Wednesday, July 15, 2015

Getting Science Right

Every once in a while, a scientific scandal makes big news.  Someone faked doing an experiment, or grossly misinterpreted their results, or failed to reproduce someone elses important result.  Particularly in medicine, this can have big consequences.

Unfortunately, these scandals are often blown out of proportion, with insinuations that many scientists are dishonest.   At least partly because of this, scientists are paying increasing attention to irreproducible results.  There is a blog, "Retraction Watch" which is devoted entirely to scientific papers that have been formally retracted.  Some common problems are plagiarism (including self-plagiarism) or apparently faked results (particularly manipulated images).  Honest scientific mistakes (i.e. missed minus signs, etc.) also make an appearance, as does occasional subversion of the peer review process.    These problems are real, but it is important to keep them in perspective.  Retraction watch typically posts 1-3 retractions/day, out of hundreds of thousands of scientific papers published each year.  This is a very miniscule percentage.  Although Retraction Watch probably doesn't catch every retraction, they do appear to be very efficient at finding them.

Many of these errors are caught rather quickly, by other scientists.  Most important retractions occur within a year or two.   Pubmed, an online library of medical literature, run by the National Institute of Health recently (2013) opened Pubmed commons, where readers can comment on the scientific literature; suspect images and other visible problems can be (and are) vigorously discussed.  

A bigger problem may be papers that are just not reproducible, for reasons that are not clear.  This is mostly an issue for biology and medicine, fields that deal with complex systems (large molecules, cells, humans), where .   At least according to some reports, like this article in the New Scientist, this is an epidemic problem, affecting a large fraction of published papers.  This track record is a good reason to take the latest medical advice with at least a small grain of salt.  However, even here, the scientific record is generally self-correcting, albeit most slowly.  Science builds on previous results, and you can't build much on a cracked foundation.

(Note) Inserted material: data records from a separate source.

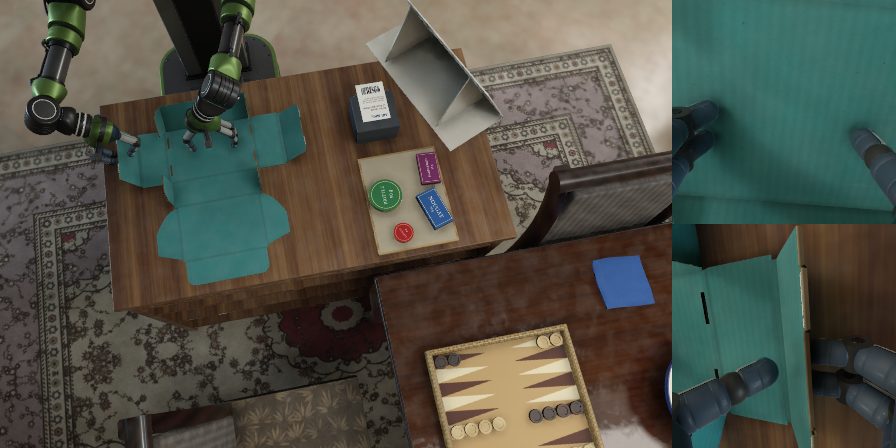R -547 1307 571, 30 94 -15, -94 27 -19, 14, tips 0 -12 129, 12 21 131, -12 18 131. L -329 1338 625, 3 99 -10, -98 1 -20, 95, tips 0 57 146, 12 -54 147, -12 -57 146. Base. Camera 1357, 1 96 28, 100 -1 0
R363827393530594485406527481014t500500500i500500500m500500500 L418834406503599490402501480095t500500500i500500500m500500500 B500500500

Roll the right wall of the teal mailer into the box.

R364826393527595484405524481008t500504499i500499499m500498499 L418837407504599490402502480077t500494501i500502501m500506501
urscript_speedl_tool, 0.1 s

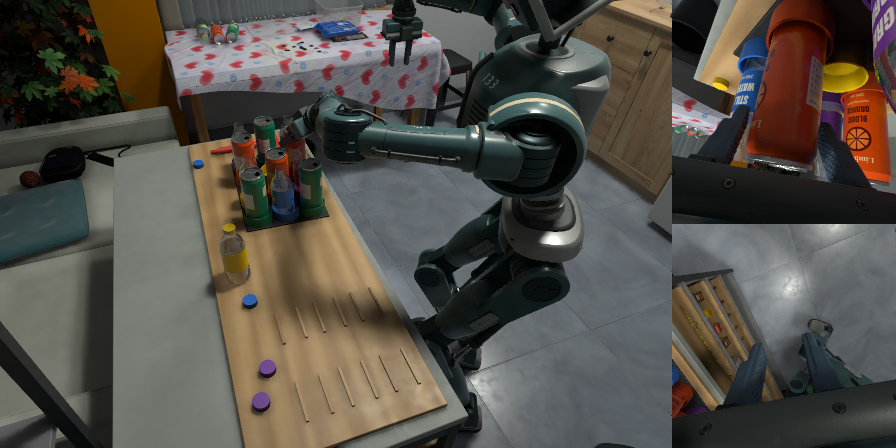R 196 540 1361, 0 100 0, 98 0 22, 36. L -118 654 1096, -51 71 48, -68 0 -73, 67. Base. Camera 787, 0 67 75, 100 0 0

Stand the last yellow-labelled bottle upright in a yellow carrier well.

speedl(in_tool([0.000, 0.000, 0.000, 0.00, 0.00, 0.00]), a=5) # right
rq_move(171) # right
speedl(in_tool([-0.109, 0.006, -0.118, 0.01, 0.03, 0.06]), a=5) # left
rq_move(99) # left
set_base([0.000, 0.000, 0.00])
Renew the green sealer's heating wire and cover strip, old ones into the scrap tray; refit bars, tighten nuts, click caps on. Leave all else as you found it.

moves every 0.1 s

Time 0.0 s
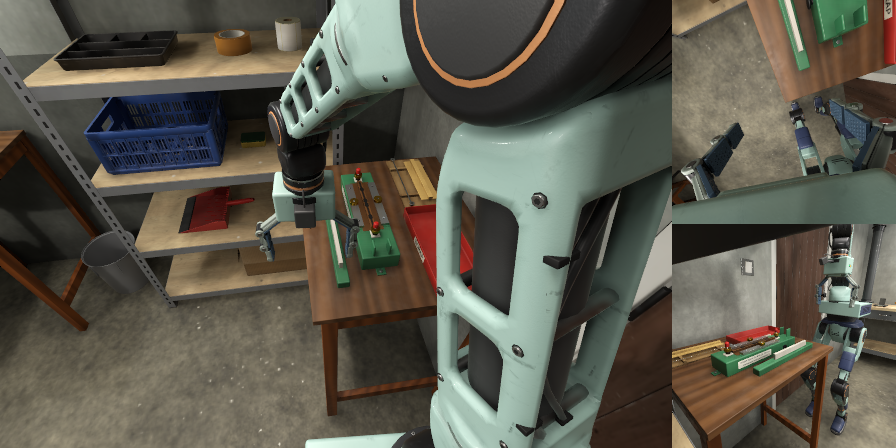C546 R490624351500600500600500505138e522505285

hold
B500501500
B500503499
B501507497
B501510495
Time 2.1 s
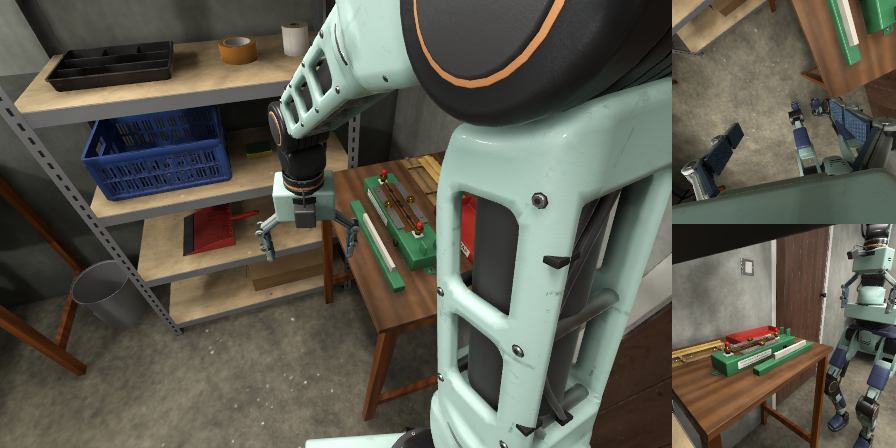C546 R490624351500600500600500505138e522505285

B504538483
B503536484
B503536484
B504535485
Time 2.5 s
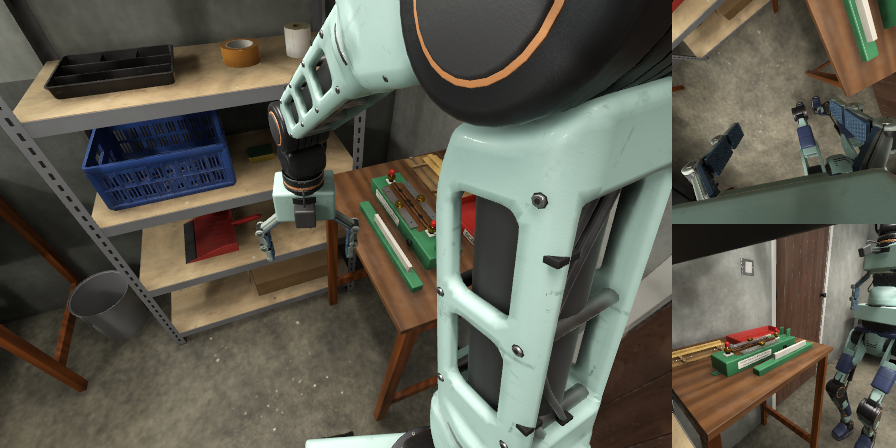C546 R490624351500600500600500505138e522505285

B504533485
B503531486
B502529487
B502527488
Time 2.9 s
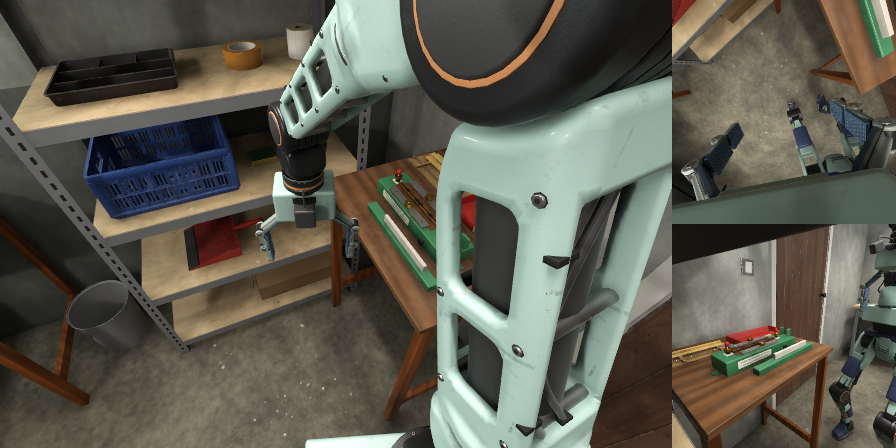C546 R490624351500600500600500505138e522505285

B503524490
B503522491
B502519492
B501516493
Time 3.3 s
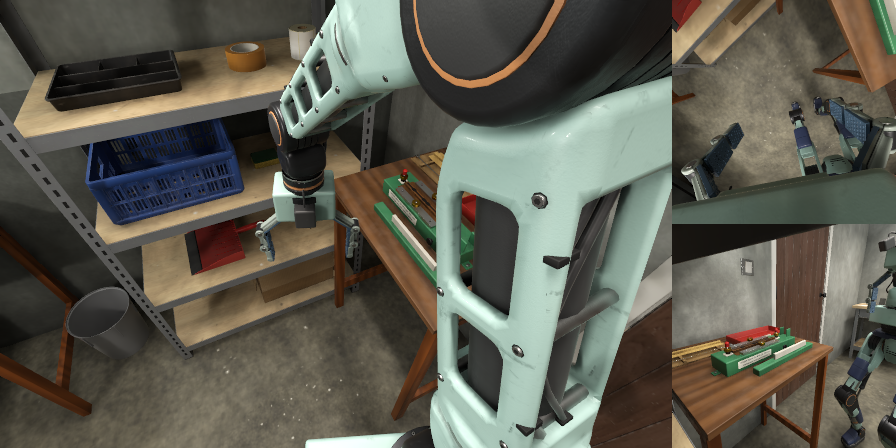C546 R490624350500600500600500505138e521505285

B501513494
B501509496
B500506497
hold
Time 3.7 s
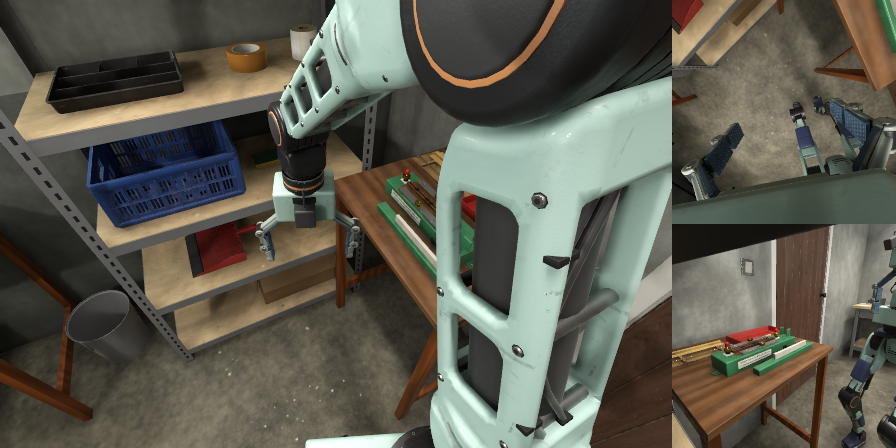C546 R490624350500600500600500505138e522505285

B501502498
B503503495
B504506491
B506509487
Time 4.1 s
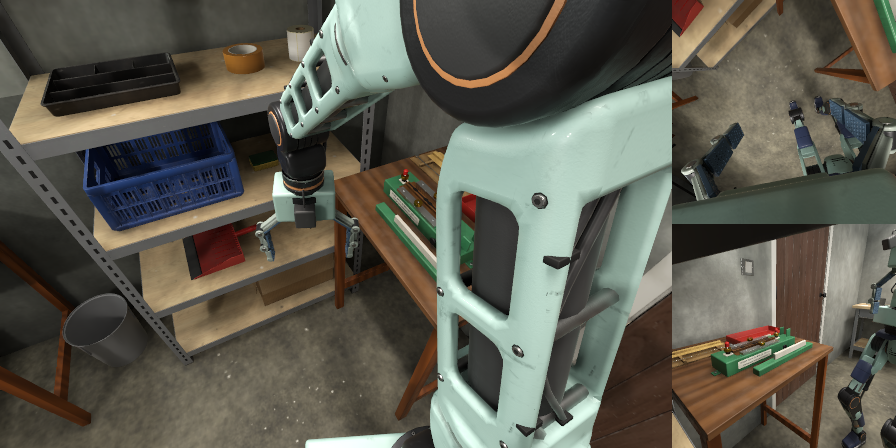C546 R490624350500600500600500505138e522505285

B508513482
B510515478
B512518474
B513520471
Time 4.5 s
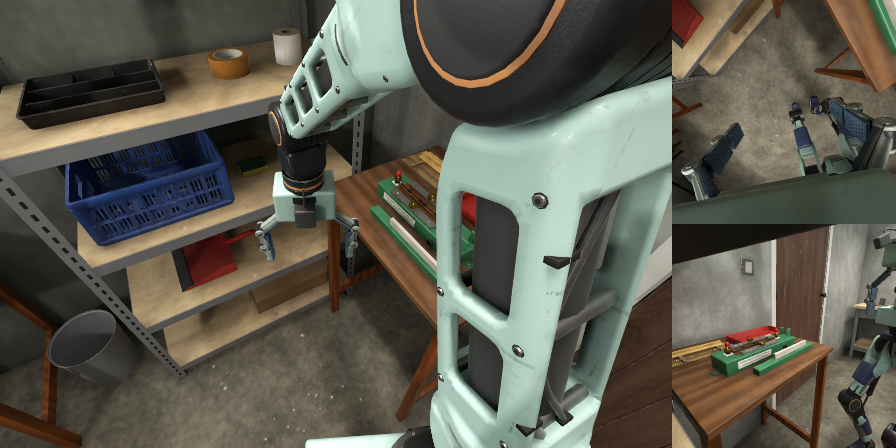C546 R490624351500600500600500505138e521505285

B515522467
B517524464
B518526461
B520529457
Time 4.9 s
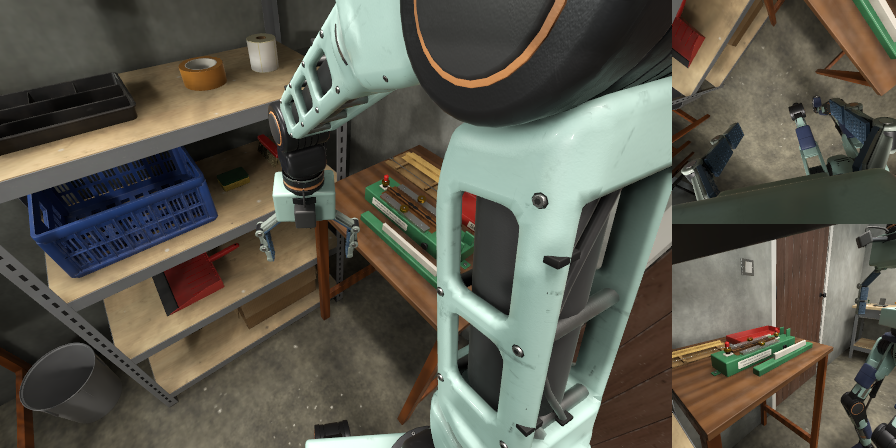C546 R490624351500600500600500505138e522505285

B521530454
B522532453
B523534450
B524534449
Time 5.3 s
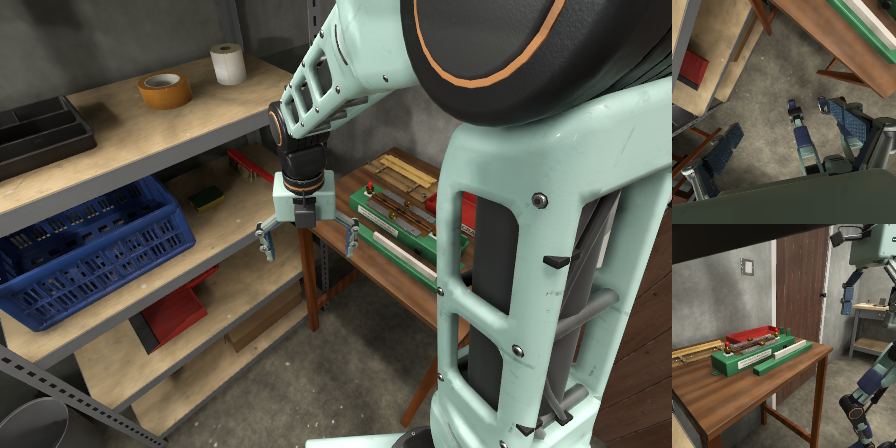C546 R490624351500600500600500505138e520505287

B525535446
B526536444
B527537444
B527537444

Darwinian evolution gradually weeds out bad conclusions.

As a more quantitative science, physics suffers less from irreproducibility than biology.  It is far easier to quantify the uncertainties in a neutrino energy measurement than in, for example, unknown contaminants in a reagent used in a biology experiment.    Over the past decades, physics has also taken increasing efforts to eliminate sources of unconscious bias.  In many experiments (IceCube included), most analyses are done in a 'blind' manner, whereby the analyst prepares his analysis using simulated data, and a small fraction of the real data.  Only after the analysis procedure is fixed, and reviewed by the collaboration, is the real data analyses.  This avoids any tendency to zero in on fluctuations in the data (the 'look here' phenomena).  So, when choosing a list of possible neutrino sources to analyze, we won't unconsciously pick one(s) that correspond to upfluctuations in the data.   As a result of these practices, particle and nuclear physics have a pretty good (but not perfect) record with being able to reproduce previous results.